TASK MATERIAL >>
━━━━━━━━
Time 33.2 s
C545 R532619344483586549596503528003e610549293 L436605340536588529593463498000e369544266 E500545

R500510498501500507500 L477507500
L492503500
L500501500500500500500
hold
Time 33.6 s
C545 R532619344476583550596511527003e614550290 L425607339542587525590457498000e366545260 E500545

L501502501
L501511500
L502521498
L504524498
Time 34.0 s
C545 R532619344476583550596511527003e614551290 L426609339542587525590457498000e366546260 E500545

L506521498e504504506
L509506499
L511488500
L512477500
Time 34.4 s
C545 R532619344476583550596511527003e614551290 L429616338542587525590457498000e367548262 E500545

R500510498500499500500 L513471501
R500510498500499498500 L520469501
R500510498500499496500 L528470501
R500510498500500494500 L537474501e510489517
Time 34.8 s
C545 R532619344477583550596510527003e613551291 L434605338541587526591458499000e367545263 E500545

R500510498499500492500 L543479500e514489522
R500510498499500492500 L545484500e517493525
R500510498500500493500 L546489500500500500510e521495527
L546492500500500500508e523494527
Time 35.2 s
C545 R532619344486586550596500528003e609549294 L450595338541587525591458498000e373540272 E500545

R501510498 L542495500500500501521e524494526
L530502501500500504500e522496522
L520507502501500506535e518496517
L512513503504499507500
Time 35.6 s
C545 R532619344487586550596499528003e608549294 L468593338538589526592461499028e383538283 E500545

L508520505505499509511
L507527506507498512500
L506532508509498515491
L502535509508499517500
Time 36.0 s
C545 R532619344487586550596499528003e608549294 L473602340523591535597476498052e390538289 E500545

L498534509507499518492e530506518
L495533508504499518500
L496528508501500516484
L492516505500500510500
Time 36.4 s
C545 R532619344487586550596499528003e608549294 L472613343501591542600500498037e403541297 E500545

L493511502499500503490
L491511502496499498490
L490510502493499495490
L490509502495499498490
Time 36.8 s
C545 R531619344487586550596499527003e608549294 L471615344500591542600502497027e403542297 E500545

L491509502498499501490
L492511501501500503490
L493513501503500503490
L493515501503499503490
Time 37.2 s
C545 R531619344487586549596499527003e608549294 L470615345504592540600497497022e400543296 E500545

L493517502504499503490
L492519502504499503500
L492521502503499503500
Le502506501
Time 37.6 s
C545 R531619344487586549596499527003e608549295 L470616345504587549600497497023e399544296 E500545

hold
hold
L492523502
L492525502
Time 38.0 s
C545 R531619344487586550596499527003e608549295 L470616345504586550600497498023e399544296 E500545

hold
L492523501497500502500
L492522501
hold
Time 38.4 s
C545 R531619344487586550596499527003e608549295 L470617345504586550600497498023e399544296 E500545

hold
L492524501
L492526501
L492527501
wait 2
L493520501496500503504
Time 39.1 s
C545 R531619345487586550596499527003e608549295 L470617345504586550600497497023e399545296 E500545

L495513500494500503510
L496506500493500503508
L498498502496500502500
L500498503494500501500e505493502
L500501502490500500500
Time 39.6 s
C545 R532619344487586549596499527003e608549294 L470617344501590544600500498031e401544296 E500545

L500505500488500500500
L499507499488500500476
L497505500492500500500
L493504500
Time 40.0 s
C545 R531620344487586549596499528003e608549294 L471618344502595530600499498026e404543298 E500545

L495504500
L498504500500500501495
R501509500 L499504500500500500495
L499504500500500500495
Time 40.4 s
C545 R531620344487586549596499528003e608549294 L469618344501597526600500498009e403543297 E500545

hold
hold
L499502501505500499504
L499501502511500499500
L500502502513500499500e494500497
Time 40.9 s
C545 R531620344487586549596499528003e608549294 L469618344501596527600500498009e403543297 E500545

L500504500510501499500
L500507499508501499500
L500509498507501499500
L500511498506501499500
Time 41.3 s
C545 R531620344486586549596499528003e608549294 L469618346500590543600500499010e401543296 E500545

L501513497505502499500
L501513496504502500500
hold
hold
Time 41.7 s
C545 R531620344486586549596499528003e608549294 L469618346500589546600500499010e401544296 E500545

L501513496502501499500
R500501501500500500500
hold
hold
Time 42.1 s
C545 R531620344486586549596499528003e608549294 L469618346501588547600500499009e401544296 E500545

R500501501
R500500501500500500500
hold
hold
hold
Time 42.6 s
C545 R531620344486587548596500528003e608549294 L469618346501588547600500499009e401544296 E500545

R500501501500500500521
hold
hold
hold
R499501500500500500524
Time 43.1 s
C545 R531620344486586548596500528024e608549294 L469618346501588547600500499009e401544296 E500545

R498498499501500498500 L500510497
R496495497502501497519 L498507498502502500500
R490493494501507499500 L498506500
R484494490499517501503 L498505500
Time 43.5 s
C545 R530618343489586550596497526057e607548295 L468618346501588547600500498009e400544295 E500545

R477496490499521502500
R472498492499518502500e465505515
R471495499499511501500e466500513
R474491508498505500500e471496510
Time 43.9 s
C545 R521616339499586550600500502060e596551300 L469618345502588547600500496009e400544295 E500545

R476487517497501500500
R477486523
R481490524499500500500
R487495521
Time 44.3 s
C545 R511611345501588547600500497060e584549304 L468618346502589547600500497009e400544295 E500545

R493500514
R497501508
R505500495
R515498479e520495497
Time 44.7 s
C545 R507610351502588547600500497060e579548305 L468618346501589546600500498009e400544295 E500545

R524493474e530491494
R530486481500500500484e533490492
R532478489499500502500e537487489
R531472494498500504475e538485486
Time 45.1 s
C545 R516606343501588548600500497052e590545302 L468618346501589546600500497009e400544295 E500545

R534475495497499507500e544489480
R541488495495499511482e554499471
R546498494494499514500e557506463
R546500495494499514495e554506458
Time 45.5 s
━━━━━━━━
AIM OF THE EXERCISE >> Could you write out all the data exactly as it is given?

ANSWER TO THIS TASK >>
Time 33.2 s
C545 R532619344483586549596503528003e610549293 L436605340536588529593463498000e369544266 E500545

R500510498501500507500 L477507500
L492503500
L500501500500500500500
hold
Time 33.6 s
C545 R532619344476583550596511527003e614550290 L425607339542587525590457498000e366545260 E500545

L501502501
L501511500
L502521498
L504524498
Time 34.0 s
C545 R532619344476583550596511527003e614551290 L426609339542587525590457498000e366546260 E500545

L506521498e504504506
L509506499
L511488500
L512477500
Time 34.4 s
C545 R532619344476583550596511527003e614551290 L429616338542587525590457498000e367548262 E500545

R500510498500499500500 L513471501
R500510498500499498500 L520469501
R500510498500499496500 L528470501
R500510498500500494500 L537474501e510489517
Time 34.8 s
C545 R532619344477583550596510527003e613551291 L434605338541587526591458499000e367545263 E500545

R500510498499500492500 L543479500e514489522
R500510498499500492500 L545484500e517493525
R500510498500500493500 L546489500500500500510e521495527
L546492500500500500508e523494527
Time 35.2 s
C545 R532619344486586550596500528003e609549294 L450595338541587525591458498000e373540272 E500545

R501510498 L542495500500500501521e524494526
L530502501500500504500e522496522
L520507502501500506535e518496517
L512513503504499507500
Time 35.6 s
C545 R532619344487586550596499528003e608549294 L468593338538589526592461499028e383538283 E500545

L508520505505499509511
L507527506507498512500
L506532508509498515491
L502535509508499517500
Time 36.0 s
C545 R532619344487586550596499528003e608549294 L473602340523591535597476498052e390538289 E500545

L498534509507499518492e530506518
L495533508504499518500
L496528508501500516484
L492516505500500510500
Time 36.4 s
C545 R532619344487586550596499528003e608549294 L472613343501591542600500498037e403541297 E500545

L493511502499500503490
L491511502496499498490
L490510502493499495490
L490509502495499498490
Time 36.8 s
C545 R531619344487586550596499527003e608549294 L471615344500591542600502497027e403542297 E500545

L491509502498499501490
L492511501501500503490
L493513501503500503490
L493515501503499503490
Time 37.2 s
C545 R531619344487586549596499527003e608549294 L470615345504592540600497497022e400543296 E500545

L493517502504499503490
L492519502504499503500
L492521502503499503500
Le502506501
Time 37.6 s
C545 R531619344487586549596499527003e608549295 L470616345504587549600497497023e399544296 E500545

hold
hold
L492523502
L492525502
Time 38.0 s
C545 R531619344487586550596499527003e608549295 L470616345504586550600497498023e399544296 E500545

hold
L492523501497500502500
L492522501
hold
Time 38.4 s
C545 R531619344487586550596499527003e608549295 L470617345504586550600497498023e399544296 E500545

hold
L492524501
L492526501
L492527501
wait 2
L493520501496500503504
Time 39.1 s
C545 R531619345487586550596499527003e608549295 L470617345504586550600497497023e399545296 E500545

L495513500494500503510
L496506500493500503508
L498498502496500502500
L500498503494500501500e505493502
L500501502490500500500
Time 39.6 s
C545 R532619344487586549596499527003e608549294 L470617344501590544600500498031e401544296 E500545

L500505500488500500500
L499507499488500500476
L497505500492500500500
L493504500
Time 40.0 s
C545 R531620344487586549596499528003e608549294 L471618344502595530600499498026e404543298 E500545

L495504500
L498504500500500501495
R501509500 L499504500500500500495
L499504500500500500495
Time 40.4 s
C545 R531620344487586549596499528003e608549294 L469618344501597526600500498009e403543297 E500545

hold
hold
L499502501505500499504
L499501502511500499500
L500502502513500499500e494500497
Time 40.9 s
C545 R531620344487586549596499528003e608549294 L469618344501596527600500498009e403543297 E500545

L500504500510501499500
L500507499508501499500
L500509498507501499500
L500511498506501499500
Time 41.3 s
C545 R531620344486586549596499528003e608549294 L469618346500590543600500499010e401543296 E500545

L501513497505502499500
L501513496504502500500
hold
hold
Time 41.7 s
C545 R531620344486586549596499528003e608549294 L469618346500589546600500499010e401544296 E500545

L501513496502501499500
R500501501500500500500
hold
hold
Time 42.1 s
C545 R531620344486586549596499528003e608549294 L469618346501588547600500499009e401544296 E500545

R500501501
R500500501500500500500
hold
hold
hold
Time 42.6 s
C545 R531620344486587548596500528003e608549294 L469618346501588547600500499009e401544296 E500545

R500501501500500500521
hold
hold
hold
R499501500500500500524
Time 43.1 s
C545 R531620344486586548596500528024e608549294 L469618346501588547600500499009e401544296 E500545

R498498499501500498500 L500510497
R496495497502501497519 L498507498502502500500
R490493494501507499500 L498506500
R484494490499517501503 L498505500
Time 43.5 s
C545 R530618343489586550596497526057e607548295 L468618346501588547600500498009e400544295 E500545

R477496490499521502500
R472498492499518502500e465505515
R471495499499511501500e466500513
R474491508498505500500e471496510
Time 43.9 s
C545 R521616339499586550600500502060e596551300 L469618345502588547600500496009e400544295 E500545

R476487517497501500500
R477486523
R481490524499500500500
R487495521
Time 44.3 s
C545 R511611345501588547600500497060e584549304 L468618346502589547600500497009e400544295 E500545

R493500514
R497501508
R505500495
R515498479e520495497
Time 44.7 s
C545 R507610351502588547600500497060e579548305 L468618346501589546600500498009e400544295 E500545

R524493474e530491494
R530486481500500500484e533490492
R532478489499500502500e537487489
R531472494498500504475e538485486
Time 45.1 s
C545 R516606343501588548600500497052e590545302 L468618346501589546600500497009e400544295 E500545

R534475495497499507500e544489480
R541488495495499511482e554499471
R546498494494499514500e557506463
R546500495494499514495e554506458
Time 45.5 s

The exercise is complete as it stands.